9 Super Mario World 2: Yoshi’s Island
It💟’s no secret that Mario has done it all from astronaut to racecar driver, but a baby? I think it goes without saying that Super Mario World will be the centerpiece of the SNES 🔥mini, because of its great graphics (for the time), huge world to explore, and new friend, Yoshi. Ho🌼wever, several years later Nintendo decided to give Yoshi his own adventure where he must protect baby Mario while traversing through dozens of difficult levels.
The travesty with Super Mario World 2: Yoshi’s Island is that they took elements from thꦡe first “World” 🐭gamer as well as villains from Super Mario Bros. 2 and completely new baddies making for just a cluster of too much stuff. NES Classic had🌳 an issue of releasing sequels but not theꦰir much better origins.
8 Super Ghouls & Ghosts
Back iཧn t♛he 80’s, there existed an epically difficult game entitled Ghosts & Goblins on Nintendo 🌳which was responsible for the rise in controller purchases. It tells the story of a knight trying to save his beloved from, you guessed it, ghosts and goblins. It was massively difficult to even finish the first stage, but also had a silly element when you would have to proceed in your skivvies after taking a single hit.
In the 90s, the sequel was released in arcades and for the Super Nintendo with improved graphics, but similar difficulty and story. Releasing it on the SNES classic would be like🌠✨ releasing Super Mario All-Stars on the mini; it only looks sl💮ightly be꧙tter. They gave us Ghosts & Goblins on the NES mini, so it’d be redundant t🔴o give us its polished sequel.
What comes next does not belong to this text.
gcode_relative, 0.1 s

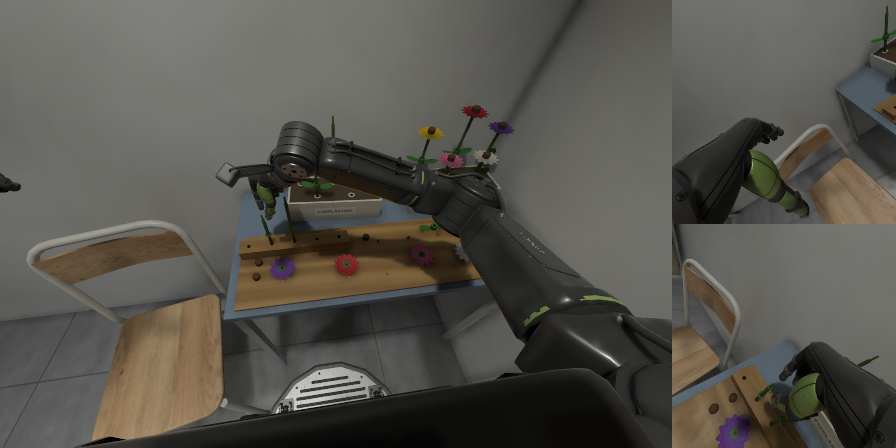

7 Zero: The Kamikaze Squirrel
When it co𓆏mes to platformers, Nintendo wrote the book and𓆉 every other company peeked over their shoulder. The SNES has had some great ones such as Bubsy, Mr. Nuts, and Earthworm Jim. However, the Super Nintendo also made a few mediocre ones but none as clunky and sa🐟d as Zero: The Kamikaze Squirrel.
This obvious Bubsy knockoff follows a secret agent nam☂ed Zero who was actually a villain in the Aero the Acrobat series. He is a ninja that must stop the evil lumberjack Jacquesജ Le Sheets from chopping down trees to make paper; basically Ferngully on hashish. The game was ludicrous but could have been good if the controls weren’t so lackluster and unusable. Instead, they should probably go with one of the other amazing platformer for the SNES mini.
6 Terminator 2: Judgement Day
You don’t ha💟ve to be a movie buff to be 💝familiar with Arnold Schwarzenegger and his iconic role as the T-101 in The Terminator films. It’s only natural that the video game industry wou𓆏ld capitalize on this successful movie franchise. As far as the second movie goes, they released an incredible shooter in arcades that made tons of money in quarters. Then, they released Terminator 2: Judgement Day for SNES which everyone was excited to see.
Unfortunately, this SNES release was not the shoot ‘em up we played in the arcades till our eyes bled, th♓is was a mediocre platformer that followed the movie scene by scene with terrible fist fights and sloppy chases. Luckily, they released the “correct” one so𒈔metime later as T2: The Arcade Game and that is the one that sh✨ould grace the ඣSNES Classic if any.